The only time that I went to one, the experience was actually surprisingly good, but in my case, it wasn't a psychiatric hospital per se. It was an ordinary hospital with a section of it that was used as a psychiatric unit. I ended up staying there because I admitted to a counselor that worked in the ER that I was having thoughts about going postal at work and having a hard time controlling my anger. I didn't have a plan to act on those thoughts, but they were at least concerned that I might, so in this rare case, I felt like being kept there was a good idea, because the suicidal ideation was only half of the problem.
I only met a couple of people there that could be considered "crazy", but most of them seemed pretty normal. I don't really know why they were all there, but a lot of them felt like they didn't belong so I was probably the odd one out in that regard. As for the two "crazy" ones, they kept things somewhat interesting and they were both locked up in the isolation room at least once because they became violent.
Of those two, one of them seemed like she was extremely hyper all the time. She couldn't ever sit still and she was always bouncing around and giggling randomly, so I don't know what her issues were. The other one had a habit of getting worked up over seemingly minor things and he would punch the walls so hard that he drew blood from his own fist, right before he started running around and screaming at the top of his lungs. He did that twice while I was there.

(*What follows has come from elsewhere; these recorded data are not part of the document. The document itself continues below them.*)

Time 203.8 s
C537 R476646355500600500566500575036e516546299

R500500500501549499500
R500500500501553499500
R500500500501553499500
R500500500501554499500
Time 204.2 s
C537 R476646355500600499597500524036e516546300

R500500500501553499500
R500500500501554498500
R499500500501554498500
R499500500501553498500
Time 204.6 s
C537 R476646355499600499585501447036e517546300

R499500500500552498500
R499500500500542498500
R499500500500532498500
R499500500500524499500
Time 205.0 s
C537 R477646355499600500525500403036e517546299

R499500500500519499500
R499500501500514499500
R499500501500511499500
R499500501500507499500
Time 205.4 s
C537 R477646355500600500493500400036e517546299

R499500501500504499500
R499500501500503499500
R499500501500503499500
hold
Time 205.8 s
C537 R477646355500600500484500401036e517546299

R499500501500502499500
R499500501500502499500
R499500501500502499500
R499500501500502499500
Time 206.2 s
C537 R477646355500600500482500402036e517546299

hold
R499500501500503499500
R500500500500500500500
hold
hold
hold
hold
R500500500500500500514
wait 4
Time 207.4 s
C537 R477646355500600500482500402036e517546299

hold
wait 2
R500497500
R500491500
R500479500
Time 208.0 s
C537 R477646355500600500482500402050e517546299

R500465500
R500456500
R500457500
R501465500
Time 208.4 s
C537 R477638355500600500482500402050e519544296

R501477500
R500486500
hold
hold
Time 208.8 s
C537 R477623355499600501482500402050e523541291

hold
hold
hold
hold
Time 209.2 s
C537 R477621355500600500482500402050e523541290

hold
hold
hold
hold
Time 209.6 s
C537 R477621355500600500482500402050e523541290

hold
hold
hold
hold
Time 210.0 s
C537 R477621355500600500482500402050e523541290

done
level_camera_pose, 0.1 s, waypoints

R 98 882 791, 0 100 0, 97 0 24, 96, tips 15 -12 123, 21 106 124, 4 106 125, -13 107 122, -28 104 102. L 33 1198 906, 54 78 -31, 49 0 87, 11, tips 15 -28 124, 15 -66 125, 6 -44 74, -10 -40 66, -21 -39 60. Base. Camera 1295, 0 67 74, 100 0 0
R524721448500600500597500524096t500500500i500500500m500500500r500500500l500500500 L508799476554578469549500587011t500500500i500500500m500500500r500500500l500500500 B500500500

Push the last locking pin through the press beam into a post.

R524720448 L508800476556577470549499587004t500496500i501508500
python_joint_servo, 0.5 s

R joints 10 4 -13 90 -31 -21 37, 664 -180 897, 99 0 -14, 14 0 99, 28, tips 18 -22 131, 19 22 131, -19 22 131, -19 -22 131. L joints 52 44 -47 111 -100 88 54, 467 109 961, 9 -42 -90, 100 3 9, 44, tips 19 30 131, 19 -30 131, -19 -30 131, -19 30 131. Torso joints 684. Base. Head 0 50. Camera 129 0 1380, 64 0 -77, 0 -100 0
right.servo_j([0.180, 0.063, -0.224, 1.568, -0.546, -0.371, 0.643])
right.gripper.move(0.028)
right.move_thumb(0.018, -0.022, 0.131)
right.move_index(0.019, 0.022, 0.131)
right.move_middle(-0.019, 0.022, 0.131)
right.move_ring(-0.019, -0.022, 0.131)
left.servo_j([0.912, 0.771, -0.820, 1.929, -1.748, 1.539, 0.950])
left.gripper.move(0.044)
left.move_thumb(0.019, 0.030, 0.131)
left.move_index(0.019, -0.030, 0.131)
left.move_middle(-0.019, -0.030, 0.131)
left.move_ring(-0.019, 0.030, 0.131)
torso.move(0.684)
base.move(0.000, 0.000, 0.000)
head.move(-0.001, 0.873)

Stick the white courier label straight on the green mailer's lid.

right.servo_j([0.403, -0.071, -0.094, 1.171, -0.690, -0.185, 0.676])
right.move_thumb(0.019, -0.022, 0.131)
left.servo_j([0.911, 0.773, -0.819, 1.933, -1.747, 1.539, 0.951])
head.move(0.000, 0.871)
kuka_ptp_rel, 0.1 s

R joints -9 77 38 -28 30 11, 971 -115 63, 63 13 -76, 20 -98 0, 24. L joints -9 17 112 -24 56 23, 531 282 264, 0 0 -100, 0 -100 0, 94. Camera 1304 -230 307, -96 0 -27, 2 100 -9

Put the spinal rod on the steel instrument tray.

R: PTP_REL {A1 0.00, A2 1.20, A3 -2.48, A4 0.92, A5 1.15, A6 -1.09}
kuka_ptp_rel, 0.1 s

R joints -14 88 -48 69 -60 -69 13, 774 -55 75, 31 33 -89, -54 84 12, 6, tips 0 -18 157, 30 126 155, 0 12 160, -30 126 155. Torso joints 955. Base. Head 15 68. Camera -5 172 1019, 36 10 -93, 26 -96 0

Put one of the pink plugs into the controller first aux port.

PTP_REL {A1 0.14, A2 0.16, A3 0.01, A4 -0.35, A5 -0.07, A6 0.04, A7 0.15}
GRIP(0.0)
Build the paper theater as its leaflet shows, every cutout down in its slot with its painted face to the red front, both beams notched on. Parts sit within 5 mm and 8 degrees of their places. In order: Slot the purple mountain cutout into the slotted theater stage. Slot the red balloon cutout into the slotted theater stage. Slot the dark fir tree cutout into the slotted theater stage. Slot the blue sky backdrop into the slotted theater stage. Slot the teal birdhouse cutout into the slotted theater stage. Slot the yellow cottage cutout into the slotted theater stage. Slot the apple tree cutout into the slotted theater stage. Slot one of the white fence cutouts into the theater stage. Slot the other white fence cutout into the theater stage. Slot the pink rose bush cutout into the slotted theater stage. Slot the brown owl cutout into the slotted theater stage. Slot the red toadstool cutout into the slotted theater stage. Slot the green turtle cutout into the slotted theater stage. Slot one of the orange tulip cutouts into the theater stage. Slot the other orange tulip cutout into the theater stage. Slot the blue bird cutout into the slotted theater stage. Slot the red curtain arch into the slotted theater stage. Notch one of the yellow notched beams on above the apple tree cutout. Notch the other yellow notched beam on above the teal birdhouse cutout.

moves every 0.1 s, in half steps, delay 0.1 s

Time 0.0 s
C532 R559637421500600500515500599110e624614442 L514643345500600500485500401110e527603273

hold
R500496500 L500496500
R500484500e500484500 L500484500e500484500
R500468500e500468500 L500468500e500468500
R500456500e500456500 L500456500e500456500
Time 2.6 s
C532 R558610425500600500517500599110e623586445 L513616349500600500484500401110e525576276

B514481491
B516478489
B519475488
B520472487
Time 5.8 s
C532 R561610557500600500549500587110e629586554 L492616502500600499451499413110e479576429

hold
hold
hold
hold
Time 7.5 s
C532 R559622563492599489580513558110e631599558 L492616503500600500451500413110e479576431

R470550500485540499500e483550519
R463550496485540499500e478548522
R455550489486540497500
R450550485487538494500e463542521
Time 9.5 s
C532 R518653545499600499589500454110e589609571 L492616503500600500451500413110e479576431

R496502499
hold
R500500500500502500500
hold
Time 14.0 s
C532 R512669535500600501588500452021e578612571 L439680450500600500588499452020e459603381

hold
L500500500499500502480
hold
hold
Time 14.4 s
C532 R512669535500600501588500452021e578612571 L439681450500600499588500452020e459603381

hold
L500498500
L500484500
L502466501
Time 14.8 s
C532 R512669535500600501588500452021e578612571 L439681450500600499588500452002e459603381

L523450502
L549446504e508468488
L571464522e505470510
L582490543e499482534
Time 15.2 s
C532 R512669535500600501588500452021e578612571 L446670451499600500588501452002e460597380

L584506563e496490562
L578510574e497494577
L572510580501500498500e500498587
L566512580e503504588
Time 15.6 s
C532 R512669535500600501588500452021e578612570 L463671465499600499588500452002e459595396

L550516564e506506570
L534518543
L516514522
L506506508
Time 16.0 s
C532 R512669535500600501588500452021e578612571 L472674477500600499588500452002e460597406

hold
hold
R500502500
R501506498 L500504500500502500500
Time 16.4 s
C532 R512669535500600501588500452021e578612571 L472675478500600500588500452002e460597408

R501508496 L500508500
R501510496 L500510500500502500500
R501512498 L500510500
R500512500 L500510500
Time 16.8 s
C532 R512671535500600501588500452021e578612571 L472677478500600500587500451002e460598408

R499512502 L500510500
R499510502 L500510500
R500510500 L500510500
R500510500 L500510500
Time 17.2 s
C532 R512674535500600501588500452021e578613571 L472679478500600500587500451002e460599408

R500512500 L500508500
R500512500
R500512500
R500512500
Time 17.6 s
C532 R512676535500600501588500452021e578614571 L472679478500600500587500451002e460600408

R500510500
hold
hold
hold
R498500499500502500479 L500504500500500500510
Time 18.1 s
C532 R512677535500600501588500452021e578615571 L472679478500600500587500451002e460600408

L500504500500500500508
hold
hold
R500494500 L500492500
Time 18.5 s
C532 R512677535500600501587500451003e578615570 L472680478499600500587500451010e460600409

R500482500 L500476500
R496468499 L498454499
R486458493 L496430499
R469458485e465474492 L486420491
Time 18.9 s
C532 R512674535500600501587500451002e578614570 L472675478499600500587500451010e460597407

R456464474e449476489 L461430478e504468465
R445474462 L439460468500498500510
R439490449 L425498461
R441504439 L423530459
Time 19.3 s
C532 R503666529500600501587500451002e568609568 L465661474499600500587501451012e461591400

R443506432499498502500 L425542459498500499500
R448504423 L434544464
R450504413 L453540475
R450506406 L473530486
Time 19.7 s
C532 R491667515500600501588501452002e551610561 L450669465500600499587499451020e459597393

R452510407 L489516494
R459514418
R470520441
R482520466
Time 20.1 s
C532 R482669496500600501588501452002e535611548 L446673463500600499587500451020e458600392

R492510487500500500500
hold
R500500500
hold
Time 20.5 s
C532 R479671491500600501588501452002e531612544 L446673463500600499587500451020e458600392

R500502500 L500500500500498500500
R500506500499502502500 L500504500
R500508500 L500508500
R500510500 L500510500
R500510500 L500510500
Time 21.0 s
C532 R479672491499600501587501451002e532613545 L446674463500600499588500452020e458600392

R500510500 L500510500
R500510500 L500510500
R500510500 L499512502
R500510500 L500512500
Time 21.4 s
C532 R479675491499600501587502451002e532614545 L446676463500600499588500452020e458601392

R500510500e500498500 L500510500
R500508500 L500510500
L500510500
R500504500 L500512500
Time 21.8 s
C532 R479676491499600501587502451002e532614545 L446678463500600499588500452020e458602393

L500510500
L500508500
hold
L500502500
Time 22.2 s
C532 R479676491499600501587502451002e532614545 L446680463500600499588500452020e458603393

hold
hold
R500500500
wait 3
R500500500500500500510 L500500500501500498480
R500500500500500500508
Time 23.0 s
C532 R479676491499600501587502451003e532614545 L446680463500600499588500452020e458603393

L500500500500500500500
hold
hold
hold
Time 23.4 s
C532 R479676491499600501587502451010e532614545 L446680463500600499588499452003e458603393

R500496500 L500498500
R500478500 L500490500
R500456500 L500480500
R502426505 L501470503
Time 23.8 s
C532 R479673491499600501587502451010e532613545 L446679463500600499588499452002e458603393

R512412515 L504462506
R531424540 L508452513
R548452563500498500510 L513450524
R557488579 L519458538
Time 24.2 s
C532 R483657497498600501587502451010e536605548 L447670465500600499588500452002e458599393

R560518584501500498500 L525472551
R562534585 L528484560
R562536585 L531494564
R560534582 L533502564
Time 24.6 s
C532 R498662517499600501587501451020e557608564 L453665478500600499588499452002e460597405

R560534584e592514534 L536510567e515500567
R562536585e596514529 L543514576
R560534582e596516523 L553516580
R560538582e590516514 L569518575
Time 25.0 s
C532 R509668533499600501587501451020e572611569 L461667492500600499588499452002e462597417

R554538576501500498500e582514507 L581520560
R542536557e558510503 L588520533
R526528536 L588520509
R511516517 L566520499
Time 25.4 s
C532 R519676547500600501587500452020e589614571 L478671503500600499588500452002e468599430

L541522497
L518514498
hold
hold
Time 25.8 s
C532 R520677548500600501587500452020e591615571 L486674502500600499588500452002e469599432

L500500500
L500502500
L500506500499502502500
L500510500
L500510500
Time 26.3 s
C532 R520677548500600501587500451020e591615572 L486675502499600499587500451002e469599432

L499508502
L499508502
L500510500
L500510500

Aside from those few instances of craziness, the rest of the time that I was there involved group therapy sessions and watching movies most of the day. Night time was kind of boring because I didn't sleep very good and there was nothing to do since all of the entertainment areas were locked until the 1st shift staff arrived. Even though it wasn't always a fun place to be, it certainly could have been a lot worse. There is an actual psychiatric hospital nearby, at a different location, and one of the other people that was in the unit told me she had been there before. From the way that she described her experience there, it made it seem like the unit I was staying in was a 5 star hotel in comparison, so I would say I got very lucky that I didn't go to the other place.
When I finally got out, I actually felt hopeful that things were going to get better, until I got the medical bill. That was when things started to go downhill again and I ended up becoming far more suicidal than when I was hospitalized. The debt was only a minor thing compared to all of the other problems I had, but it certainly didn't make things easier, that's for sure.